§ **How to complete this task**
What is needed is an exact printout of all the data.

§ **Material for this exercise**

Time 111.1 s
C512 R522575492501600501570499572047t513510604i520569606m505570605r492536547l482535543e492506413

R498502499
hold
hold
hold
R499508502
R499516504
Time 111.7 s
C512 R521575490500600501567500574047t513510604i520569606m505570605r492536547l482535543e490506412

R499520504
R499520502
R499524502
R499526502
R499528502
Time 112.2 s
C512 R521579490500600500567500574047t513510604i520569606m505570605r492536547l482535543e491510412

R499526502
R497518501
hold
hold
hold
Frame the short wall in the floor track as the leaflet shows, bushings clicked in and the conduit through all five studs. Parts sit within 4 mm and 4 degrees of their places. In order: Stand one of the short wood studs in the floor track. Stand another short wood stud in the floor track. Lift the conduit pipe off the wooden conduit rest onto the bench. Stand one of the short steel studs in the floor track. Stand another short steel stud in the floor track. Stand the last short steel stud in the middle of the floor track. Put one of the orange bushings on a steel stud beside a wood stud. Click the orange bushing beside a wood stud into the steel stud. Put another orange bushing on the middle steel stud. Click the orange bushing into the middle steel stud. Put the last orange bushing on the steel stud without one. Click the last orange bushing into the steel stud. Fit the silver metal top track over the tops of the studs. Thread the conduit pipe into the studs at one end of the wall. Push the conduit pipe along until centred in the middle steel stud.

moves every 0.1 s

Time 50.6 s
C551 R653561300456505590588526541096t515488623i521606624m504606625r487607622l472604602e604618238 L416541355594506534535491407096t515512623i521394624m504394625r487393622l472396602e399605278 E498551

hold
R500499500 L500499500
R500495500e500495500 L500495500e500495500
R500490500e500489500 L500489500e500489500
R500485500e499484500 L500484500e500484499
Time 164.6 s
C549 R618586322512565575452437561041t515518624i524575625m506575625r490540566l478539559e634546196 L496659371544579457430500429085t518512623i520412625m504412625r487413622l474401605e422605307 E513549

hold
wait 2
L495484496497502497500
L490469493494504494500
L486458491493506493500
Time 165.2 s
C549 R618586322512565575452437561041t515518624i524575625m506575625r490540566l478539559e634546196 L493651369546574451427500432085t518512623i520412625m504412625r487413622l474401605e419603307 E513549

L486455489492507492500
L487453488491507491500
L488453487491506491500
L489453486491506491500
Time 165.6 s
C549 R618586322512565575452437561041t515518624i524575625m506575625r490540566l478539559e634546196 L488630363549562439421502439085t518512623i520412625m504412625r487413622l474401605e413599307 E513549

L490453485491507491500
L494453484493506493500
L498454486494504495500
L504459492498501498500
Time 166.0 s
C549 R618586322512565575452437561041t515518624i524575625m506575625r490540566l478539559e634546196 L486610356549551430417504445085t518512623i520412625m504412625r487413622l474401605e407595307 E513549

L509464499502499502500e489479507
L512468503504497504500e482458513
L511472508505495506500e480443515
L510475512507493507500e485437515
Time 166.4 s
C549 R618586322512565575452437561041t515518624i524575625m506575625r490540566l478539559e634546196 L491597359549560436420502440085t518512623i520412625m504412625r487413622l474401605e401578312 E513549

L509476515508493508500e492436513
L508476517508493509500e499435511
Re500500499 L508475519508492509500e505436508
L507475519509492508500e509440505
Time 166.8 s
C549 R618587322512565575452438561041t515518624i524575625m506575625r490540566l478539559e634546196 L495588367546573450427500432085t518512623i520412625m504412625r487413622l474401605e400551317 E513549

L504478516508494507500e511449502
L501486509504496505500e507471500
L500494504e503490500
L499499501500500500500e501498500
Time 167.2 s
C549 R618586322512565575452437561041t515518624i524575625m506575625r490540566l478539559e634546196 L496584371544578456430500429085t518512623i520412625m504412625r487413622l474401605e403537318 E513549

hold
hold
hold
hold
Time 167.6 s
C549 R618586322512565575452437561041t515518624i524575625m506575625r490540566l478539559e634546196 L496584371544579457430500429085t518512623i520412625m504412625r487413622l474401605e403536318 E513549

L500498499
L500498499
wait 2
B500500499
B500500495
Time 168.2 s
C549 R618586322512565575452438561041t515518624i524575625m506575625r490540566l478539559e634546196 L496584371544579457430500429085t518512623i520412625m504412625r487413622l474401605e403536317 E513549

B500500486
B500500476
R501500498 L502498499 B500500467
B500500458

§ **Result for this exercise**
Time 111.1 s
C512 R522575492501600501570499572047t513510604i520569606m505570605r492536547l482535543e492506413

R498502499
hold
hold
hold
R499508502
R499516504
Time 111.7 s
C512 R521575490500600501567500574047t513510604i520569606m505570605r492536547l482535543e490506412

R499520504
R499520502
R499524502
R499526502
R499528502
Time 112.2 s
C512 R521579490500600500567500574047t513510604i520569606m505570605r492536547l482535543e491510412

R499526502
R497518501
hold
hold
hold
Frame the short wall in the floor track as the leaflet shows, bushings clicked in and the conduit through all five studs. Parts sit within 4 mm and 4 degrees of their places. In order: Stand one of the short wood studs in the floor track. Stand another short wood stud in the floor track. Lift the conduit pipe off the wooden conduit rest onto the bench. Stand one of the short steel studs in the floor track. Stand another short steel stud in the floor track. Stand the last short steel stud in the middle of the floor track. Put one of the orange bushings on a steel stud beside a wood stud. Click the orange bushing beside a wood stud into the steel stud. Put another orange bushing on the middle steel stud. Click the orange bushing into the middle steel stud. Put the last orange bushing on the steel stud without one. Click the last orange bushing into the steel stud. Fit the silver metal top track over the tops of the studs. Thread the conduit pipe into the studs at one end of the wall. Push the conduit pipe along until centred in the middle steel stud.

moves every 0.1 s

Time 50.6 s
C551 R653561300456505590588526541096t515488623i521606624m504606625r487607622l472604602e604618238 L416541355594506534535491407096t515512623i521394624m504394625r487393622l472396602e399605278 E498551

hold
R500499500 L500499500
R500495500e500495500 L500495500e500495500
R500490500e500489500 L500489500e500489500
R500485500e499484500 L500484500e500484499
Time 164.6 s
C549 R618586322512565575452437561041t515518624i524575625m506575625r490540566l478539559e634546196 L496659371544579457430500429085t518512623i520412625m504412625r487413622l474401605e422605307 E513549

hold
wait 2
L495484496497502497500
L490469493494504494500
L486458491493506493500
Time 165.2 s
C549 R618586322512565575452437561041t515518624i524575625m506575625r490540566l478539559e634546196 L493651369546574451427500432085t518512623i520412625m504412625r487413622l474401605e419603307 E513549

L486455489492507492500
L487453488491507491500
L488453487491506491500
L489453486491506491500
Time 165.6 s
C549 R618586322512565575452437561041t515518624i524575625m506575625r490540566l478539559e634546196 L488630363549562439421502439085t518512623i520412625m504412625r487413622l474401605e413599307 E513549

L490453485491507491500
L494453484493506493500
L498454486494504495500
L504459492498501498500
Time 166.0 s
C549 R618586322512565575452437561041t515518624i524575625m506575625r490540566l478539559e634546196 L486610356549551430417504445085t518512623i520412625m504412625r487413622l474401605e407595307 E513549

L509464499502499502500e489479507
L512468503504497504500e482458513
L511472508505495506500e480443515
L510475512507493507500e485437515
Time 166.4 s
C549 R618586322512565575452437561041t515518624i524575625m506575625r490540566l478539559e634546196 L491597359549560436420502440085t518512623i520412625m504412625r487413622l474401605e401578312 E513549

L509476515508493508500e492436513
L508476517508493509500e499435511
Re500500499 L508475519508492509500e505436508
L507475519509492508500e509440505
Time 166.8 s
C549 R618587322512565575452438561041t515518624i524575625m506575625r490540566l478539559e634546196 L495588367546573450427500432085t518512623i520412625m504412625r487413622l474401605e400551317 E513549

L504478516508494507500e511449502
L501486509504496505500e507471500
L500494504e503490500
L499499501500500500500e501498500
Time 167.2 s
C549 R618586322512565575452437561041t515518624i524575625m506575625r490540566l478539559e634546196 L496584371544578456430500429085t518512623i520412625m504412625r487413622l474401605e403537318 E513549

hold
hold
hold
hold
Time 167.6 s
C549 R618586322512565575452437561041t515518624i524575625m506575625r490540566l478539559e634546196 L496584371544579457430500429085t518512623i520412625m504412625r487413622l474401605e403536318 E513549

L500498499
L500498499
wait 2
B500500499
B500500495
Time 168.2 s
C549 R618586322512565575452438561041t515518624i524575625m506575625r490540566l478539559e634546196 L496584371544579457430500429085t518512623i520412625m504412625r487413622l474401605e403536317 E513549

B500500486
B500500476
R501500498 L502498499 B500500467
B500500458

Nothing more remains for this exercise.